Bodybuilding exercises involve both compound movements (involving several muscle groups at the same time) and isolation movements (focusing in on specific muscles or muscle groups). For example, a barbell bench press is a compound exercise that involves the pectorals, triceps, and front delts. A dumbbell flye is an isolation exercise which, done correctly, isolates just the chest.

But bodybuilders have traditionally tried to use techniques to isolate one specific head or part of a complex muscle group. Some try varying their foot position while doing squats to hit the outer head of the quadriceps and develop a more pronounced sweep to the thighs. The problem is there is a physiological principle that tells us this simply isn’t effective.
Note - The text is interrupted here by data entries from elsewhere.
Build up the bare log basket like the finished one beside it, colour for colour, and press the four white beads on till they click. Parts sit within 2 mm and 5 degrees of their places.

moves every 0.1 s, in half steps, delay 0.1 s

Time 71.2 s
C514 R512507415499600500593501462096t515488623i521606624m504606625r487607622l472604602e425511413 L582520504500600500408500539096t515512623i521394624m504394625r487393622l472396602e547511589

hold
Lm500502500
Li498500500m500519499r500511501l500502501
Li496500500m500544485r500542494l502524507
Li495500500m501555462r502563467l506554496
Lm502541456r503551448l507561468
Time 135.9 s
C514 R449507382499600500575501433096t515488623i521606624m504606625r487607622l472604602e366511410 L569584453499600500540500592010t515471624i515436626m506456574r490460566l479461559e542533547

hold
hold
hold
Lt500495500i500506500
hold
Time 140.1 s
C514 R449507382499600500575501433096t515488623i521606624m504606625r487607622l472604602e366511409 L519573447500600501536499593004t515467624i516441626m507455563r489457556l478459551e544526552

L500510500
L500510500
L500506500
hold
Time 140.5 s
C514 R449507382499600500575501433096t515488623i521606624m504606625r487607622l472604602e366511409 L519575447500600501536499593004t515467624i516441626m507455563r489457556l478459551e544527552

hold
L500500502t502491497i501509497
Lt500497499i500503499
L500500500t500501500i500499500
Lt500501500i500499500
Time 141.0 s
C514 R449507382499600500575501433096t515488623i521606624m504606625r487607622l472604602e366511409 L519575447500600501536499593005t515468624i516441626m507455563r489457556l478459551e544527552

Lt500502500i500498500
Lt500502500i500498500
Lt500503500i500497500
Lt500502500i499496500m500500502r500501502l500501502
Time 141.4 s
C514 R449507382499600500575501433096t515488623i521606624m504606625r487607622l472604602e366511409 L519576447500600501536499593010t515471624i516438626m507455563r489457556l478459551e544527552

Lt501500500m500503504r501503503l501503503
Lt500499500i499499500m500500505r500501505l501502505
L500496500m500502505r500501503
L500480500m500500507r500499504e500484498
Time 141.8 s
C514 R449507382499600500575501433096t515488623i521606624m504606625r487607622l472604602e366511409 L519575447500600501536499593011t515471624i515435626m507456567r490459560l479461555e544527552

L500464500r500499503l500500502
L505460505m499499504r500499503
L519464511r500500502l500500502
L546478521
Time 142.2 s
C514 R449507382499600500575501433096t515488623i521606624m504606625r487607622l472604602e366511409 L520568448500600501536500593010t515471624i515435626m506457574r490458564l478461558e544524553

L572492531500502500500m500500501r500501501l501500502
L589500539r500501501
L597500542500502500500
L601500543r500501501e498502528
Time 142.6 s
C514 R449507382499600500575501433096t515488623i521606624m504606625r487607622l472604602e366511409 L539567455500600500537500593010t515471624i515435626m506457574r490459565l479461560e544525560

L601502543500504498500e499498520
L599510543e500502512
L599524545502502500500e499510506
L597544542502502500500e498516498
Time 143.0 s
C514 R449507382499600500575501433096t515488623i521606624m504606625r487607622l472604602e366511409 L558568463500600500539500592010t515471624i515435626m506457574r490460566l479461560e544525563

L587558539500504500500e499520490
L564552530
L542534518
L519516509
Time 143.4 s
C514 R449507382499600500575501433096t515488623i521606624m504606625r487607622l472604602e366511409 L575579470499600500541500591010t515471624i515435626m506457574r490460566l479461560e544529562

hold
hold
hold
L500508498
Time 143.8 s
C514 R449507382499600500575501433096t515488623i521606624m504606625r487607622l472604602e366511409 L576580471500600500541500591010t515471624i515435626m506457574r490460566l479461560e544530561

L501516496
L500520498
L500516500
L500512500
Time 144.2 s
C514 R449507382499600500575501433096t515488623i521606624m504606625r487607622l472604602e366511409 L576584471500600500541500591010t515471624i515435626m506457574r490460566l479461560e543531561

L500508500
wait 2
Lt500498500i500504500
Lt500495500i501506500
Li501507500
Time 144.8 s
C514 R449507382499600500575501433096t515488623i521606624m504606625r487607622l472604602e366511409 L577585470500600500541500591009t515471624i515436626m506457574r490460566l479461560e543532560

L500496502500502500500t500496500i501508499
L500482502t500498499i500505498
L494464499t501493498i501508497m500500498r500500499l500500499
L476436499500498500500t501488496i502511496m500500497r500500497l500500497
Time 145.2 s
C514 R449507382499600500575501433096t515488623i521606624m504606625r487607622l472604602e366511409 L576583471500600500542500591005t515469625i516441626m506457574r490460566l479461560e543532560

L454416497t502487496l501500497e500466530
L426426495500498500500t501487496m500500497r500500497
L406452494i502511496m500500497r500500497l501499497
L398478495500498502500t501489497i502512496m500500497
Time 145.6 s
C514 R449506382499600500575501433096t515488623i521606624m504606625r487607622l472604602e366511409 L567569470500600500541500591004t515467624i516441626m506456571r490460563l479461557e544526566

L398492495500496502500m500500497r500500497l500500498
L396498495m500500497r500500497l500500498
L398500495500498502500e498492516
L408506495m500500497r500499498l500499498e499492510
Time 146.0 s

The principle of non-contiguous innervation tells us that motor neurons don’t stimulate specific muscle fibers in limited locations or groups, but innervate muscles over widespread areas. So, there is a network of connections emanating from the motor neurons that cause contraction of muscle fibers in the quadriceps that connect to all the different heads of the muscle group, not specifically to any one muscle in the group. So, these muscles will always be activated as a group, and you can’t really train one of the heads by itself.

This means that training at different angles or changing the position of your feet during squats or leg presses doesn’t allow you stimulate a specific area of the quads. You can use a technique that isolates the inner thigh adductors apart from the quads, because they’re a different muscle group. But when you do squats, you’re inevitably involving some adductor contraction along with working the quads. The body has evolved to allow muscles to work in whatever combination that allows you to function.

As another example, the upper and lower abs pretty much work as a single unit. When you do a primary ab exercise like crunches, it’s better if you can work through a longer range of motion, but because of non-contiguous innervation, all parts of the abdominals will respond as a connected unit. You can’t isolate upper or lower abs.

The same problem exists if you try to isolate one head of the biceps or triceps or the upper or lower chest. The exercises you use may feel different, but the motor neurons involved don’t know what you think you’re accomplishing. They’re doing their physiologically designated function and don’t limit stimulating muscle fiber to a given physically limited area.

In fact, including a wider variety of exercises for a body part does not itself automatically lead to increased development. The biceps are a relatively simple muscle group and almost any curl movement has the same result. A curl is a curl is a curl.

Additionally, a small muscle group like this is fairly easy to overtrain. Remember, the modern approach to bodybuilding training is short bursts of intense workouts followed by sufficient periods of rest and recuperation. You don’t grow when you are training, you grow when you rest.

So why do bodybuilders continue to do so many different exercises? Primarily to avoid boredom and over-habituation.

When you do the same routine week in and week out, it’s hard to keep up your enthusiasm. Plus, you do the movements by sheer habit, don’t give them your full attention and start to lose intensity. When you do a new exercise, use a new technique or try a new piece of equipment, it tends to help focus your attention.

Arnold used to occasionally do his training partner’s workout or do his own in reverse order, both of which would force him to pay more attention to what he was doing.

The other reason is that bodybuilders really like training. If feels good to them. They love the pump. With a really good bodybuilder, you never have to motivate him or her to go to the gym. You need to encourage them to limit their workouts to avoid overtraining.

That’s also a benefit of using free weights. Work on a leg press machine as heavy as you want, but it is not the same as trying to balance and deal with the stress of a barbell squat. Free weights involve stress on the joints you don’t get from machines or cables. Research has shown the whole nervous system lights up training with free weights in a way that is not true for machine and cable training.

When it comes to variety of exercises, there are special exceptions. For example, the back is really a complex set of interacting muscles. So, you need movements for the lats, the middle back, the lower back and the traps. Lat development requires an amount of resistance too great for you to get your shoulders shrugged far back enough to engage the muscles of the middle back. So, you need a different set of exercises to develop both.

To sum up, because of the principle of non-contiguous innervation, don’t waste our time and energy trying to isolate one head of a multiple head muscle. Instead, in general you should limit the number of different exercises you do for a body part, train in short but more intense workouts, then rest and recuperate to give your body a chance to rest and grow.

Bill Dobbins is a prolific bodybuilding photographer and co-author of Arnold’s New Encyclopedia of Modern Bodybuilding.